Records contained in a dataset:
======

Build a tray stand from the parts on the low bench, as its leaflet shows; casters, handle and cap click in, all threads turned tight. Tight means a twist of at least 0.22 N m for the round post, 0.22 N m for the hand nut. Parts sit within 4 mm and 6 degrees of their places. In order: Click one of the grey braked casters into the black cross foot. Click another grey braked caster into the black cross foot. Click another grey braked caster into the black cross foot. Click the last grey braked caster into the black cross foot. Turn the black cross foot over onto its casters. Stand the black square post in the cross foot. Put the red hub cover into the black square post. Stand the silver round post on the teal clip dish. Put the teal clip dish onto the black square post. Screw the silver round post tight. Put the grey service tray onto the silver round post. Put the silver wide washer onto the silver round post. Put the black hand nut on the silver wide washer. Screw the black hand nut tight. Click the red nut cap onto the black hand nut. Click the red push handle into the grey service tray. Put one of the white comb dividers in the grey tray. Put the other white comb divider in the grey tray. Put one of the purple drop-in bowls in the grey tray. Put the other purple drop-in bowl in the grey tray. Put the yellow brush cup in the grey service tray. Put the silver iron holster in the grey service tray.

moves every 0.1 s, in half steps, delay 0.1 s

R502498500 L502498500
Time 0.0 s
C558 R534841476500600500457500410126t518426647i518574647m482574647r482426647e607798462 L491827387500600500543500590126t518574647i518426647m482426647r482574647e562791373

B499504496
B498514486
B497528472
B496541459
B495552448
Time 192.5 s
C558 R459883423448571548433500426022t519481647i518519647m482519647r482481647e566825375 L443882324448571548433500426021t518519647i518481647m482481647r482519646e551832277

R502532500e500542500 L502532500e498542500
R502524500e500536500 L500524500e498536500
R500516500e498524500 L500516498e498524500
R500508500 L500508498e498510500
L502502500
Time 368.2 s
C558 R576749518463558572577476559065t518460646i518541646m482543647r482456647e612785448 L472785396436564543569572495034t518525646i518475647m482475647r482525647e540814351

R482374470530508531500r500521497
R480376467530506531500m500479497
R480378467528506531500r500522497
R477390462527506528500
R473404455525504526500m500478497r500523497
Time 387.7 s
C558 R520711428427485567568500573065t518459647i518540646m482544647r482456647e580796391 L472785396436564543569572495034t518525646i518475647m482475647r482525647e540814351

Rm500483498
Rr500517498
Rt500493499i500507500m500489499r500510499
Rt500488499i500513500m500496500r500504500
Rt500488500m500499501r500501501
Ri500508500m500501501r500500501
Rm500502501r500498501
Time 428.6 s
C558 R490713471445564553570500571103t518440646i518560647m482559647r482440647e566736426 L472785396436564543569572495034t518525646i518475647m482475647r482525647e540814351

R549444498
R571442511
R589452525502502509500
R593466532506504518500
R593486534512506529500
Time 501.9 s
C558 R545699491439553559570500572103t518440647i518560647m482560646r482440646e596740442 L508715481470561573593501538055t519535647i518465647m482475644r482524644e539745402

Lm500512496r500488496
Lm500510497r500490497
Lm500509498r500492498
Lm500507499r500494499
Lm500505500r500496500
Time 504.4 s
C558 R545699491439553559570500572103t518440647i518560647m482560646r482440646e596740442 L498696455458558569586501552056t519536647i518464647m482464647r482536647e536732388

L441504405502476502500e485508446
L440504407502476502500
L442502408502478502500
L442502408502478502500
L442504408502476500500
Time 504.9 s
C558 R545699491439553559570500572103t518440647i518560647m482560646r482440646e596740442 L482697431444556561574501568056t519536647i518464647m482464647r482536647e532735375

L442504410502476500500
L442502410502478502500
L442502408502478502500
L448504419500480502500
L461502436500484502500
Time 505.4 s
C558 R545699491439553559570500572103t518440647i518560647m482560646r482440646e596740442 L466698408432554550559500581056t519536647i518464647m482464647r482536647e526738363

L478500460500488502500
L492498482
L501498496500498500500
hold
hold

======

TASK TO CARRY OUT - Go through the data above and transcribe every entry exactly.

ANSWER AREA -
Build a tray stand from the parts on the low bench, as its leaflet shows; casters, handle and cap click in, all threads turned tight. Tight means a twist of at least 0.22 N m for the round post, 0.22 N m for the hand nut. Parts sit within 4 mm and 6 degrees of their places. In order: Click one of the grey braked casters into the black cross foot. Click another grey braked caster into the black cross foot. Click another grey braked caster into the black cross foot. Click the last grey braked caster into the black cross foot. Turn the black cross foot over onto its casters. Stand the black square post in the cross foot. Put the red hub cover into the black square post. Stand the silver round post on the teal clip dish. Put the teal clip dish onto the black square post. Screw the silver round post tight. Put the grey service tray onto the silver round post. Put the silver wide washer onto the silver round post. Put the black hand nut on the silver wide washer. Screw the black hand nut tight. Click the red nut cap onto the black hand nut. Click the red push handle into the grey service tray. Put one of the white comb dividers in the grey tray. Put the other white comb divider in the grey tray. Put one of the purple drop-in bowls in the grey tray. Put the other purple drop-in bowl in the grey tray. Put the yellow brush cup in the grey service tray. Put the silver iron holster in the grey service tray.

moves every 0.1 s, in half steps, delay 0.1 s

R502498500 L502498500
Time 0.0 s
C558 R534841476500600500457500410126t518426647i518574647m482574647r482426647e607798462 L491827387500600500543500590126t518574647i518426647m482426647r482574647e562791373

B499504496
B498514486
B497528472
B496541459
B495552448
Time 192.5 s
C558 R459883423448571548433500426022t519481647i518519647m482519647r482481647e566825375 L443882324448571548433500426021t518519647i518481647m482481647r482519646e551832277

R502532500e500542500 L502532500e498542500
R502524500e500536500 L500524500e498536500
R500516500e498524500 L500516498e498524500
R500508500 L500508498e498510500
L502502500
Time 368.2 s
C558 R576749518463558572577476559065t518460646i518541646m482543647r482456647e612785448 L472785396436564543569572495034t518525646i518475647m482475647r482525647e540814351

R482374470530508531500r500521497
R480376467530506531500m500479497
R480378467528506531500r500522497
R477390462527506528500
R473404455525504526500m500478497r500523497
Time 387.7 s
C558 R520711428427485567568500573065t518459647i518540646m482544647r482456647e580796391 L472785396436564543569572495034t518525646i518475647m482475647r482525647e540814351

Rm500483498
Rr500517498
Rt500493499i500507500m500489499r500510499
Rt500488499i500513500m500496500r500504500
Rt500488500m500499501r500501501
Ri500508500m500501501r500500501
Rm500502501r500498501
Time 428.6 s
C558 R490713471445564553570500571103t518440646i518560647m482559647r482440647e566736426 L472785396436564543569572495034t518525646i518475647m482475647r482525647e540814351

R549444498
R571442511
R589452525502502509500
R593466532506504518500
R593486534512506529500
Time 501.9 s
C558 R545699491439553559570500572103t518440647i518560647m482560646r482440646e596740442 L508715481470561573593501538055t519535647i518465647m482475644r482524644e539745402

Lm500512496r500488496
Lm500510497r500490497
Lm500509498r500492498
Lm500507499r500494499
Lm500505500r500496500
Time 504.4 s
C558 R545699491439553559570500572103t518440647i518560647m482560646r482440646e596740442 L498696455458558569586501552056t519536647i518464647m482464647r482536647e536732388

L441504405502476502500e485508446
L440504407502476502500
L442502408502478502500
L442502408502478502500
L442504408502476500500
Time 504.9 s
C558 R545699491439553559570500572103t518440647i518560647m482560646r482440646e596740442 L482697431444556561574501568056t519536647i518464647m482464647r482536647e532735375

L442504410502476500500
L442502410502478502500
L442502408502478502500
L448504419500480502500
L461502436500484502500
Time 505.4 s
C558 R545699491439553559570500572103t518440647i518560647m482560646r482440646e596740442 L466698408432554550559500581056t519536647i518464647m482464647r482536647e526738363

L478500460500488502500
L492498482
L501498496500498500500
hold
hold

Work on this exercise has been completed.